# CSE 347 Data Mining (3)

### Instructor:

Ting Wang (Fall 2017)

### Current Catalog Description

Overview of modern data mining techniques: data cleaning; attribute and subset selection; model construction, evaluation and application. Fundamental mathematics and algorithms for decision trees, covering algorithms, association mining, statistical modeling, linear models, neural networks, instance-based learning and clustering covered. Practical design, implementation, application and evaluation of data mining techniques in class projects. Credit will not be given for both CSE 347 and CSE 447. Prerequisites: CSE 17 and (CSE 160 or CSE 326) and (MATH 231 or ECO 045 or ISE 121).

### Textbook

Pang-Ning Tan, "Introduction to Data Mining", 2nd Ed., Addison-Wesley (2013), ISBN 978-0133128901

Leskovec, Rajaraman & Ullman, "Mining of Massive Datasets", 2nd Ed., Cambridge University Press (2014), ISBN 978-1107077232

### References

None

### COURSE OUTCOMES

### Student will have:

- Understanding the principles of data mining.
- Be aware of the challenges that arise in data mining.
- Know a range of techniques for data mining and where they can be applied.
- Become aware of ethical issues that are present in data mining applications.

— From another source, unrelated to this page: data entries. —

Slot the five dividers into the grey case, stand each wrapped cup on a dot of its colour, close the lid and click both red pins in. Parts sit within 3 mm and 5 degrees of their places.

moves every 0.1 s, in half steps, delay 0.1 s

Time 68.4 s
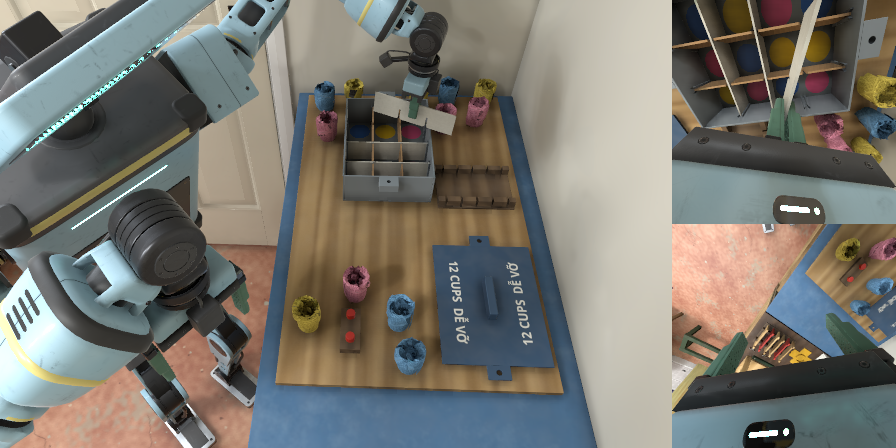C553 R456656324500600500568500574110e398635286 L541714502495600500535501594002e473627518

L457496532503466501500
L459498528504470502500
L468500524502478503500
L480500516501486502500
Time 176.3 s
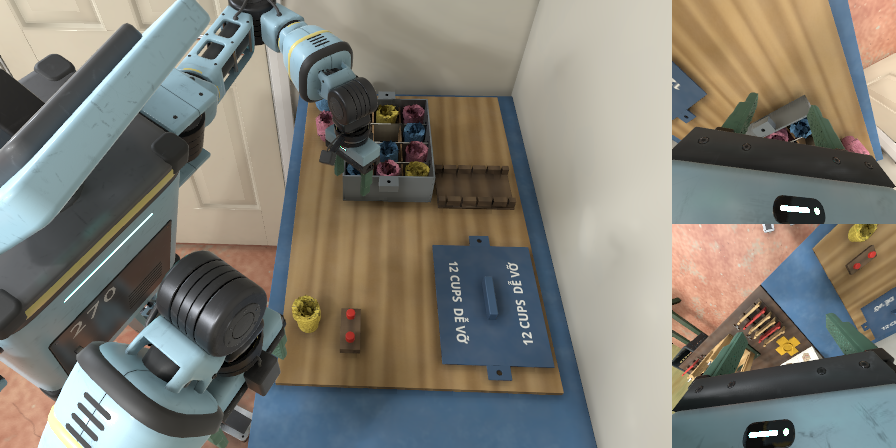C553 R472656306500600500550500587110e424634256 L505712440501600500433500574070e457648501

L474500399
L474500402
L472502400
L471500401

### RELATIONSHIP BETWEEN COURSE OUTCOMES AND STUDENT ENABLED CHARACTERISTICS

### CSE 347 substantially supports the following student enabled characteristics

**A. **An ability to apply knowledge of computing and mathematics appropriate to the discipline

**B. **An ability to analyze a problem and identify and define the computing requirements appropriate to its solution

**I. **An ability to use current techniques, skills, and tools necessary for computing practices

**J. **An ability to apply mathematical foundations, algorithmic prinicples, and computer science theory in the modeling and design of computer-based systems in a way that demonstrates comprehension of the tradeoffs involved in design choices

**K. **An ability to apply design and evelopment principles in the construction of software systems of varying complexity

### Major Topics Covered in the Course

- machine learning for data mining
- input: concepts, instances, and attributes
- output: knowledge representation
- statistical modeling
- constructing decision trees
- mining association rules
- linear models
- instance-based learning
- clustering
- predicting performance
- data mining ethics

### Assessment Plan for the Course

The students are given eight homework assignments that relate to the assigned readings and material presented in lectures. There is one midterm exam about halfway through the course on the topics covered up to that point. There is a final course project to identify and tackle a "real-life" data mining problem. Students are required to submit a write-up and make a short oral presentation describing their work on their final projects.

### How Data in the Course are Used to Assess Program Outcomes:(unless adequately covered already in the assessment discussion under Criterion 4)

Each semester I include the above data from the assessment plan for the course in my self-assessment of the course. This report is reviewed, in turn, by the Curriculum Committee.